スタッフエッセイ 2011年2月

歩くこと

前村よう子

いつの頃からだったか、歩くのが好きになった。ただひたすら歩くのではなく、知らない道や、ほんのちょっとだけ知っている道を自分の足で歩いて、頭の中に自分なりの地図を描くのが好きなのだ。

高校生の頃、とある冬休みにこんな宿題が出された。「自宅から半径8キロ以内の神社を探してレポートを書くこと」。早速地図を買って、自宅から半径8キロのラインを引いた。地図を見ているだけでウキウキしてきたのを覚えている。自転車で廻ることもできたが、なぜか私は歩いた。たぶん「ダイエットにもってこい」なんて浅はかにも思ったのだろう。

一日目は、道に迷ってしまい、神社をレポートするどころではなかった。地図を自宅に忘れてしまった上に、小学校卒業と共に引っ越し、遠く離れた私立中学までバス通学していた為か、自宅周辺の道は全く知らなかった。迷うのも当然だった。周りが暗くなった頃、バスの中からいつも見ていた建物まで辿り着くことができ、ようやく自分の位置を把握できた。

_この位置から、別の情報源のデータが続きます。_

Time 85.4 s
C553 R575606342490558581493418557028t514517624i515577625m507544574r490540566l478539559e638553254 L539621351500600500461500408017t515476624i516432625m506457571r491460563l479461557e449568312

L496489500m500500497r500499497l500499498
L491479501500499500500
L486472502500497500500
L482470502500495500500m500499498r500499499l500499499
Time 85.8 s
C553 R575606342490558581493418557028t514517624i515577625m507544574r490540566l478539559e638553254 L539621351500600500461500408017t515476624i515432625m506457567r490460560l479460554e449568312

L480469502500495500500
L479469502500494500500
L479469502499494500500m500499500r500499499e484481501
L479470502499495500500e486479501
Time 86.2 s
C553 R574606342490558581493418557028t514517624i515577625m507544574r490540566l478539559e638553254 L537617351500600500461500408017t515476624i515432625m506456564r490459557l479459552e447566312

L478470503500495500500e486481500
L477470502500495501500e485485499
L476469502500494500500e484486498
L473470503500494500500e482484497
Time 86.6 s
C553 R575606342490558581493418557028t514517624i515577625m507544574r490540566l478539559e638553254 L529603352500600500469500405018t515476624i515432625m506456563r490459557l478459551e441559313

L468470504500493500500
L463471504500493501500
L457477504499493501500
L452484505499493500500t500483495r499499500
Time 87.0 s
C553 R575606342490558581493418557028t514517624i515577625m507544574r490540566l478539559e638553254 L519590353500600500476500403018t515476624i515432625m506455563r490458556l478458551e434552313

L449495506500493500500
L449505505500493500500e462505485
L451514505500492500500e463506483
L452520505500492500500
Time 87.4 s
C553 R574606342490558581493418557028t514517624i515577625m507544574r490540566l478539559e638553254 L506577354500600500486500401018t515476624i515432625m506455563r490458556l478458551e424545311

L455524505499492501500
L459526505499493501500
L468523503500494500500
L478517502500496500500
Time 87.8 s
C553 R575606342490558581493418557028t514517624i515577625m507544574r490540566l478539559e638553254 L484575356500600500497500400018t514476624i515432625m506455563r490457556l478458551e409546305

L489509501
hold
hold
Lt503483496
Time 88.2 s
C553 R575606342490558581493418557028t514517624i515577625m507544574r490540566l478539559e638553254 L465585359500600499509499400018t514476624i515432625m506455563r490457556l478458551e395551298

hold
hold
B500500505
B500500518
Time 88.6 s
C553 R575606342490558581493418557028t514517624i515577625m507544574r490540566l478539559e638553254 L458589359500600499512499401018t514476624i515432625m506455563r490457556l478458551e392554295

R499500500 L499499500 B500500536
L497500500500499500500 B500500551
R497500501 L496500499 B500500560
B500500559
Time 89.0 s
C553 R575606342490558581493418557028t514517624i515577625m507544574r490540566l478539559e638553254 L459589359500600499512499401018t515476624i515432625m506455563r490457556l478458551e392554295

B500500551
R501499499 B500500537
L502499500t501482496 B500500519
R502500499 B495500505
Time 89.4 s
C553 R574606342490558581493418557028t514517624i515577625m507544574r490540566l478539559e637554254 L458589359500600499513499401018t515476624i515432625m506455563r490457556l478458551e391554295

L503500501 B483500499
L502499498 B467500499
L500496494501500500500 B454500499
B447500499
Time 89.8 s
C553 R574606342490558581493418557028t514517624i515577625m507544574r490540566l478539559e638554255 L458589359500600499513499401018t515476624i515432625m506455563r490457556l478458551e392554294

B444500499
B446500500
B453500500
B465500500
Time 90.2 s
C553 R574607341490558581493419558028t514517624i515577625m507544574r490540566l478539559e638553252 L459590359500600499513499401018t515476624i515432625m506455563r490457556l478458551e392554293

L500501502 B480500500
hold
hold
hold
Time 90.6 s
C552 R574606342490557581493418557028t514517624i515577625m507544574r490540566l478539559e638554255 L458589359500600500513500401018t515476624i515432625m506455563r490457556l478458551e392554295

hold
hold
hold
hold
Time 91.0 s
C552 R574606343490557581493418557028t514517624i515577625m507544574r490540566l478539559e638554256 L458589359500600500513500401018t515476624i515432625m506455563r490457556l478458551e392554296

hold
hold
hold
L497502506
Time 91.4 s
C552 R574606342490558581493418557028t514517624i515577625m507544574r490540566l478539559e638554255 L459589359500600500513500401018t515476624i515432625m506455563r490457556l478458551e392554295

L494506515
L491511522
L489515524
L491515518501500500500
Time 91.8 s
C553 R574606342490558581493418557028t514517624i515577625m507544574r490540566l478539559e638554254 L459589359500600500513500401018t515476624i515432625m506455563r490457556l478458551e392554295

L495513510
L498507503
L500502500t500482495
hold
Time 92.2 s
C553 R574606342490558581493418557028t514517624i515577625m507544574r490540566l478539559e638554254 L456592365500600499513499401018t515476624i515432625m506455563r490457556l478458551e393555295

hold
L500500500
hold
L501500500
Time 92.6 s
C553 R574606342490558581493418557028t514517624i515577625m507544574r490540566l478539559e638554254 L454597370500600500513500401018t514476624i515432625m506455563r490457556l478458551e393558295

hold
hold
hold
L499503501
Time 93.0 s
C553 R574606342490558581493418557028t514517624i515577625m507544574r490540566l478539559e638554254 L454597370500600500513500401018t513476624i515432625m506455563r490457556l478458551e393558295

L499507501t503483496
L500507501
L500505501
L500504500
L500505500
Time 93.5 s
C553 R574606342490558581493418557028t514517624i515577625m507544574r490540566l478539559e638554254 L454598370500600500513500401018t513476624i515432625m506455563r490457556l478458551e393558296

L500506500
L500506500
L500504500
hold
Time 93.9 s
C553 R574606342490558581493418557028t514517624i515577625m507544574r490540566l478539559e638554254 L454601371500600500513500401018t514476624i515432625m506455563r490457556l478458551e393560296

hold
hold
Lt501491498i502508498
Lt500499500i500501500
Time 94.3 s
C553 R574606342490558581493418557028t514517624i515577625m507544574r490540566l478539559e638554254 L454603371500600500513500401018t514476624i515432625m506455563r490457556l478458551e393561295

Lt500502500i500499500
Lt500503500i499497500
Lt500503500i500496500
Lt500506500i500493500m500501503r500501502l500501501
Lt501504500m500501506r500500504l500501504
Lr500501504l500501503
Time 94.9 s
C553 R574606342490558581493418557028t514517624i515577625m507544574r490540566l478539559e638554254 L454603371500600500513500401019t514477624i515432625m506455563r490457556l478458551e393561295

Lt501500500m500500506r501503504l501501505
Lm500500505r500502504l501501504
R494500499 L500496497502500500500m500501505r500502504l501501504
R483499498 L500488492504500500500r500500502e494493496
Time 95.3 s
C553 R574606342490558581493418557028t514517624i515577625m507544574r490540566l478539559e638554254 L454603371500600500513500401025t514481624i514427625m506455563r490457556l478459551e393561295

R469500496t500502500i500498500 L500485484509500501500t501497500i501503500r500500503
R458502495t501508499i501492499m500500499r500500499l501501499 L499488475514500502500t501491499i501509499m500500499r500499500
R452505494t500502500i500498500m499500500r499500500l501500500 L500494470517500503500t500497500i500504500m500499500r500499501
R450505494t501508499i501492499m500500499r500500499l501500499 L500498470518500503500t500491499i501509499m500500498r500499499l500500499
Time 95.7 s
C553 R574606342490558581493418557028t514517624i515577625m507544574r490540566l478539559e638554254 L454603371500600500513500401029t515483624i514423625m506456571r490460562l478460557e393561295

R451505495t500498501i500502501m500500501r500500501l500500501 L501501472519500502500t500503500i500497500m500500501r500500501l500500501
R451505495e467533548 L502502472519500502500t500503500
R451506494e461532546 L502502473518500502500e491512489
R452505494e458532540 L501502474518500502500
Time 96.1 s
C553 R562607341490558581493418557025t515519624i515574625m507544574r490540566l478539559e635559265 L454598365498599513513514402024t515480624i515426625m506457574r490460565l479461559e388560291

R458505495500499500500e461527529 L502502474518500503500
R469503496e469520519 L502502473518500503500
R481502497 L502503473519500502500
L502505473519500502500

二日目は、前日の反省を活かし地図と水筒、方位磁石を手に出かけた。今の時代なら、携帯電話があれば、GPSで位置確認もできるし、地図を見ることもできるが、約30年前にはそんな便利なものはない。それでも地図も無い時代に未知の世界へ旅立った先人に比べれば恵まれていたのだなと思う。地図があるだけで、前日よりはるかにスムーズに神社巡りができた。

三日目、身体のあちこちが筋肉痛でガシガシだったが、身体は軽く、気持ちも軽く、何より地図に書いてある平面が、自分自身で歩いて確かめると全く異なったものに見えてきて、地図の上に立体が展開しているように見えてきたのが楽しかった。

この体験以降、知らない道を地図片手に歩くのが趣味の一つになった。大学時代、下宿周辺を歩き回った。下宿から東へ歩くと、芦屋・西宮・尼崎と続く。西宮で山側へ折れ、夙川公園の桜を見ながらひたすら北上するのも好きだった。

以前のエッセイに書いたこともあるが、妊娠中もあちこち歩き回った。非常勤講師の仕事を始めてからも、学校の周辺や近隣の街をひたすら歩いている。

そんな私でも、昨年の夏は歩くのが苦になる日が何度かあった。いつもなら競歩とまでは行かないが、他人様よりは早足でスタスタ歩くのに、昨夏は「なんでこんなに足が前に進まないんだろう?」と自分でも不思議になるくらい歩けない時があった。それは二つの高校で掛け持ち授業をすべく、午前の授業(1〜3限目まで連続)を終え、午後からの学校に向かって歩いている途上のことだった。午前中に授業で力を使い果たした上に、灼熱の太陽に焼かれての移動はさすがにきつかったのだろう。

自分が思うほど身体が動かない、無理がきかない。「これが年を重ねるってことなんだな」と自覚しつつ、今年も歩き続けよう。